The record_filter tool implemented in #5675 allows filtering records in a stored offline trace. It has a feature to perform cache filtering till a certain timestamp is reached in the trace, which could be useful to create a warm-up trace preceding the full trace.

In #5738, I was extending the record_filter tool to also split the trace into two parts (warmup and full trace), but we decided to go a different direction where the trace reader figures out the end of the warmup region using the new FILTER_ENDPOINT marker inserted during filtering (this obviates the need to have actually separated trace files).

Since all of this filtering is done after raw2trace, we avoid some complexities related to raw2trace getting confused.

I see that your design does the filtering online. One benefit I can think of is that your design also reduces tracing overhead while collecting the warm up trace (due to writing out fewer trace entries to memory).

abhinav92003 avatar Dec 02 '22 23:12 abhinav92003

Ok, so in your case you have one 'full trace' raw file which is post-processed to produced a trace.gz file. Then this trace.gz file is further filtered to produce a new trace.gz file containing the following:

  1. filtered entries
  2. then a FILTER_ENDPOINT marker
  3. and then followed by the full trace entries

Is this correct?

Yes, by filtering online we want to reduce tracing overhead as well as disk usage which can be quite large at larger thread counts.

When we change tracing_mode inside a clean call, when do we start executing from the new instrumentation? Do we 'return' from the clean call to the new instrumentation, or does the switch happen at the next dispatch? When do the other threads do the switch? I need to understand this in order to insert the endpoint marker at the appropriate point in the trace.

prasun3 avatar Dec 09 '22 07:12 prasun3

How is trace_for_instrs expected to work with L0_filter - is trace_for_instrs expected to count before the filtering occurs, or after?

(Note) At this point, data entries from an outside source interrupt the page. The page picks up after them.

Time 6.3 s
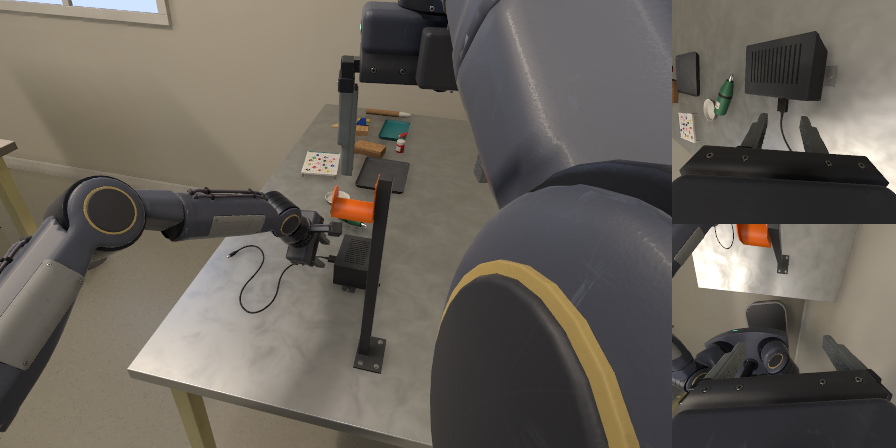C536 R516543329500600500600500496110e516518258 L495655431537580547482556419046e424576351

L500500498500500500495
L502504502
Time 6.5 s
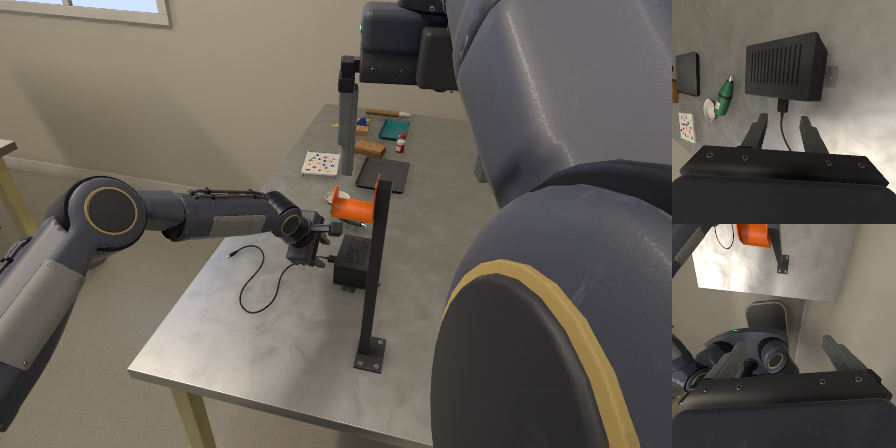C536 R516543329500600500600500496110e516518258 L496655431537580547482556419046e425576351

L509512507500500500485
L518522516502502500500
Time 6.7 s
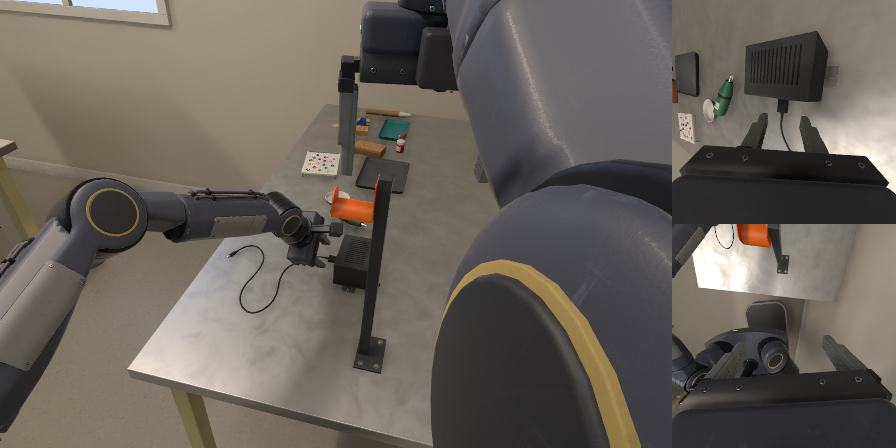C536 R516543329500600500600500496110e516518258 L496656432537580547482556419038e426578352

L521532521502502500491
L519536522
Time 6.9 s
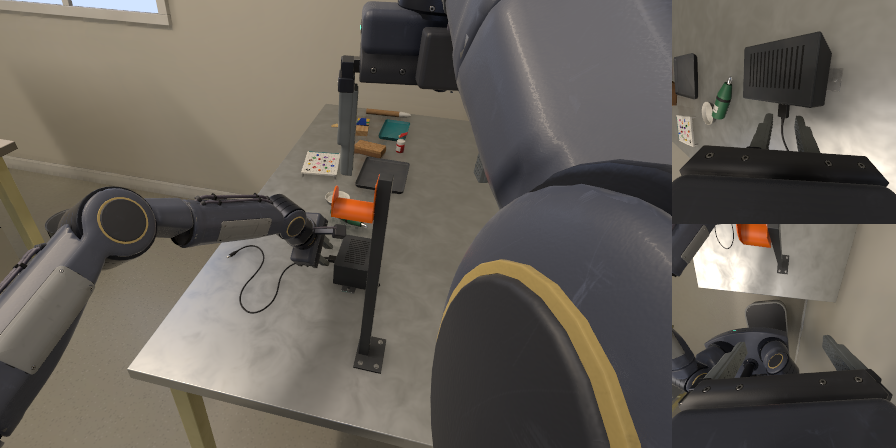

Here's a simple program that mostly hits in the L0 cache.

$ cat loop.c
int main()
{
    for (int i = 0; i < 1000000; i++)
    {
    }
}

$ gcc -o loop loop.c

This output shows that it runs for around 3 million instructions which mostly hit in the cache if we run with L0_filter.

$ build/bin64/drrun -t drcachesim -simulator_type basic_counts -- ./loop 2>&1 | awk '/total/ && $1 > 0'
     3160699 total (fetched) instructions
        9303 total unique (fetched) instructions
         356 total non-fetched instructions
     2039556 total data loads
     1010074 total data stores
           1 total threads
       39332 total scheduling markers
           4 total other markers

$ build/bin64/drrun -t drcachesim -L0_filter -simulator_type basic_counts -- ./loop 2>&1 | awk '/total/ && $1 > 0'
         984 total (fetched) instructions
         935 total unique (fetched) instructions
        2833 total data loads
         637 total data stores
           1 total threads
          90 total scheduling markers
          50 total other markers

Is trace_for_instrs expected to count before the filtering occurs, or after? If I trace for 2M instructions, then I can see that we don't hit the window limit in the L0_filter mode.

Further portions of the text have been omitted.